Consider the Liénard piecewise linear differential system (1) with \(T_C=0\). Assume that in each of the eight statements of Theorem 4 there exists a positively invariant compact set \(\Omega \) homeomorphic to a closed disk containing the period annulus surrounding the origin. Then, there is a stable limit cycle \(\gamma (t)\) surrounding the mentioned period annulus.

Proof

Under the assumptions of Proposition 10 and from Proposition 8, it follows by the Bendixson–Poincaré Theorem that there is a periodic solution \(\gamma (t)\) surrounding the mentioned period annulus. It remains to show that there is a stable limit cycle. Again, the Poincaré map defined on a segment with end points (v, 0) and a point outside the region limited by \(\gamma (t)\), but close to \(\gamma (t)\) is analytic (because it is the composition of two or three analytic maps). The rest of the proof follows in a similar way to the last part of the proof of Proposition 9. Doing that we obtain that all the periodic solutions surrounding the period annulus are limit cycles of system (1). Due to the positive invariance of the set \(\Omega \) minus the period annulus, at least one of these possible periodic solutions is a stable limit cycle. \(\square \)

Proposition 11

Assume that in each of the eight statements of Theorem 4 we are under the assumptions of Proposition 10. For \(\varepsilon >0\) sufficiently small and \(-\varepsilon< T_C < 0\), there exists at least two limit cycles of the Liénard piecewise linear differential systems (1), the smallest is unstable and the biggest is stable.

Proof

We perturb system (1) with \(T_C=0\) by taking \(T_C < 0\) and sufficiently small. Then, the stable limit cycle given in Proposition 10 remains, and by Proposition 9, one unstable limit cycle appears near the region previously occupied by the period annulus. Thus, this perturbed system has at least two limit cycles. This concludes the proof. \(\square \)

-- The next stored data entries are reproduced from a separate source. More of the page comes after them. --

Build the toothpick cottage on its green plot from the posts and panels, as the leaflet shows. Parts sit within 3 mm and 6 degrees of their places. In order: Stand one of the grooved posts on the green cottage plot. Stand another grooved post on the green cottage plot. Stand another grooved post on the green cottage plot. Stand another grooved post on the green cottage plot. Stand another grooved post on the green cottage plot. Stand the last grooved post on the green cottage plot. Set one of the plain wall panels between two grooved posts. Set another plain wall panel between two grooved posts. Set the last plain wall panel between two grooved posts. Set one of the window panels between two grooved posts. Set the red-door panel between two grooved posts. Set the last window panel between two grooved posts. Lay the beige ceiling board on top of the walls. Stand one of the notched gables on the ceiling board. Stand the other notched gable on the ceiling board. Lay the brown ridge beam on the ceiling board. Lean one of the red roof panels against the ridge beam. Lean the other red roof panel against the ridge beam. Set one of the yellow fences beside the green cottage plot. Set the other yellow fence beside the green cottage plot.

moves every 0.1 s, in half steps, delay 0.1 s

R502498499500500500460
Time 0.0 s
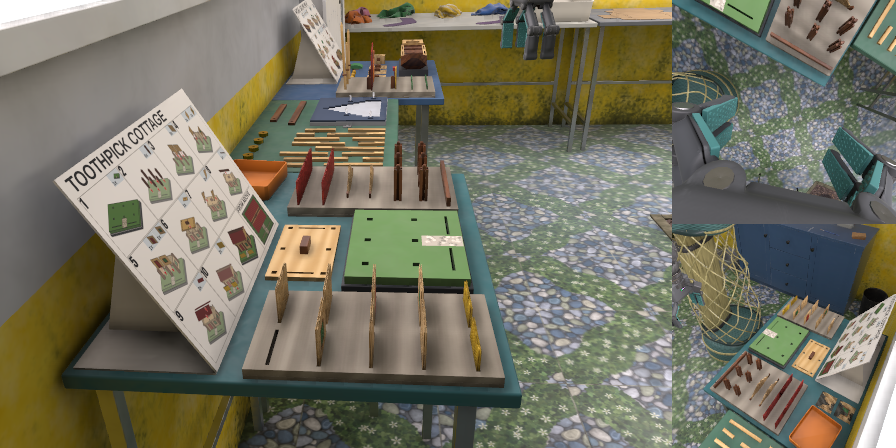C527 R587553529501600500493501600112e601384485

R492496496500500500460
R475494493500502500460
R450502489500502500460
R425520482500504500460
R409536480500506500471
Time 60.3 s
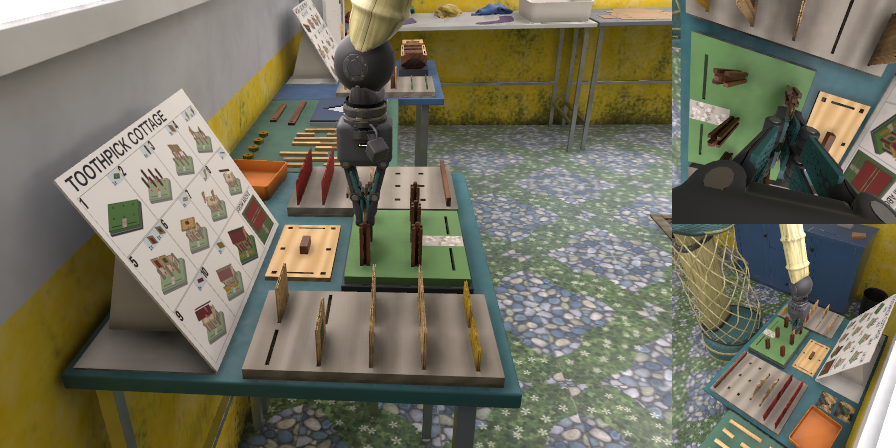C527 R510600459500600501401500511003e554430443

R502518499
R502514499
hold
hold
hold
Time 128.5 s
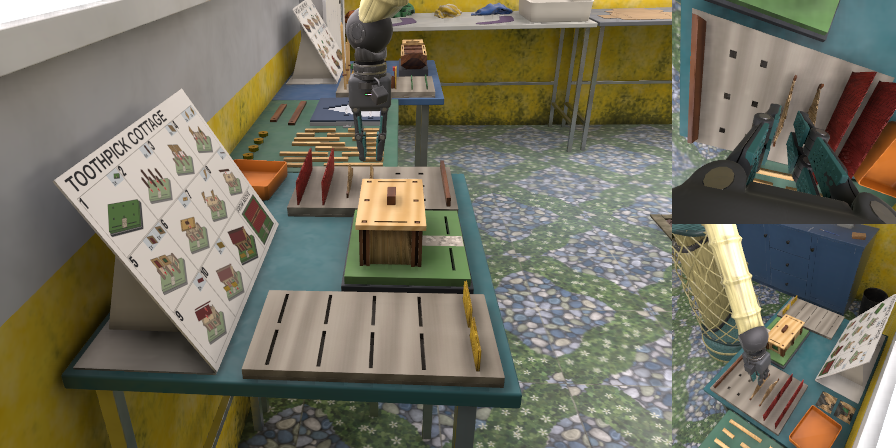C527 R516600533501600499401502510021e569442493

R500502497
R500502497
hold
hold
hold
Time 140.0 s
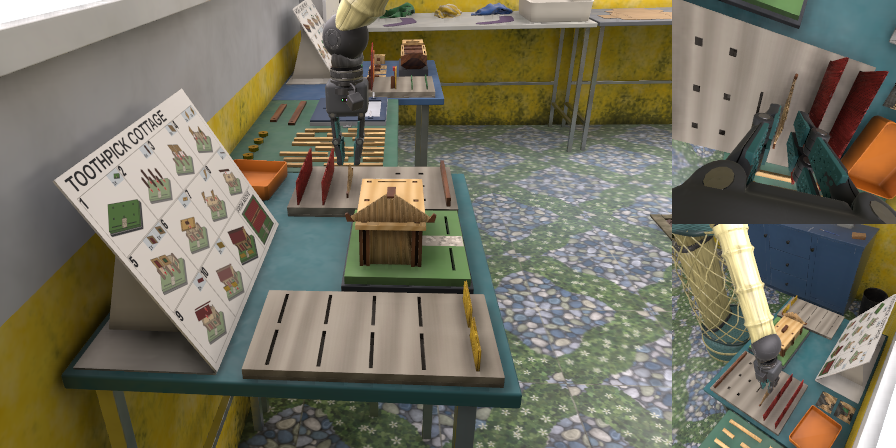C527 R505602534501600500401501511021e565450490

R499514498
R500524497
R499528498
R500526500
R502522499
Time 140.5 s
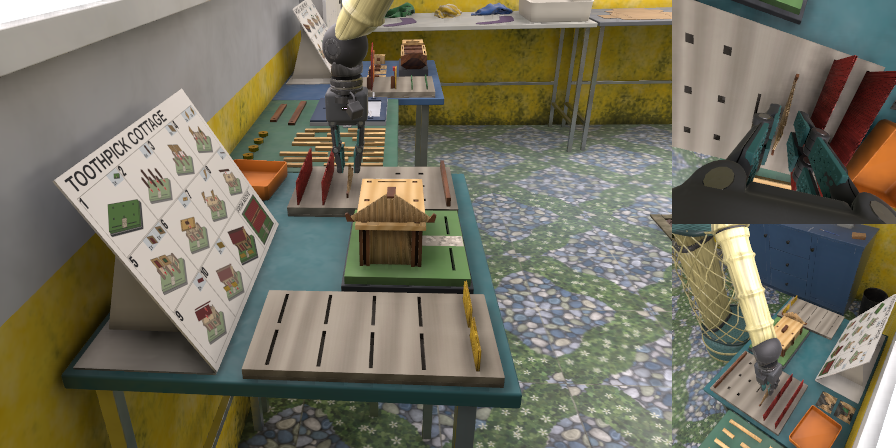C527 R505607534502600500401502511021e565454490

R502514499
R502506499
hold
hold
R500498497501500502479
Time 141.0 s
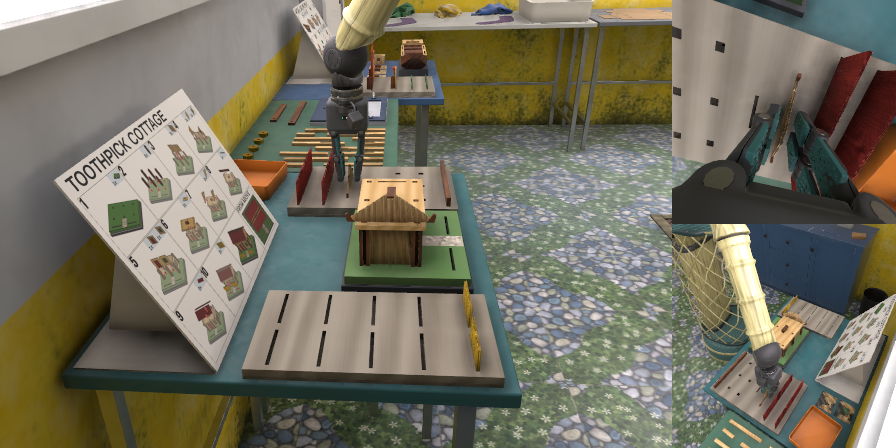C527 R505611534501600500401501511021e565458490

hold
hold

In view of Propositions 10 and 11 in order to prove Theorem 4, it only remains to show the existence of the compact set \(\Omega \) defined in Proposition 10 when \(T_C=0\).

Proof of statement (FF) of Theorem 4

We recall that \(0<v<u, T_R > 0, T_L<0\) and

$$\begin{aligned} R,L>0, \ T_R< 2\sqrt{R}, \ |T_L|< 2 \sqrt{L}, \ \frac{T_L}{\sqrt{4 L -T_L^2 }} + \frac{T_R}{\sqrt{4 R-T_R^2}} <0, \end{aligned}$$

(16)

where the last inequality is easily deduced from condition (10), by using the monotony of the function \(h(x)=x/\sqrt{4-x^2}\) for \(x\in (-2,2)\). Note that under these assumptions system (1) has two virtual foci. We study the planar differential systems (1) in the Poincaré disk, see Fig. 2 (left). Since the differential system has no singular points at infinity, the set of points at infinity becomes a closed orbit, that is, we have a periodic orbit at infinity. We will show that under the assumptions of statement (FF) this periodic orbit is unstable.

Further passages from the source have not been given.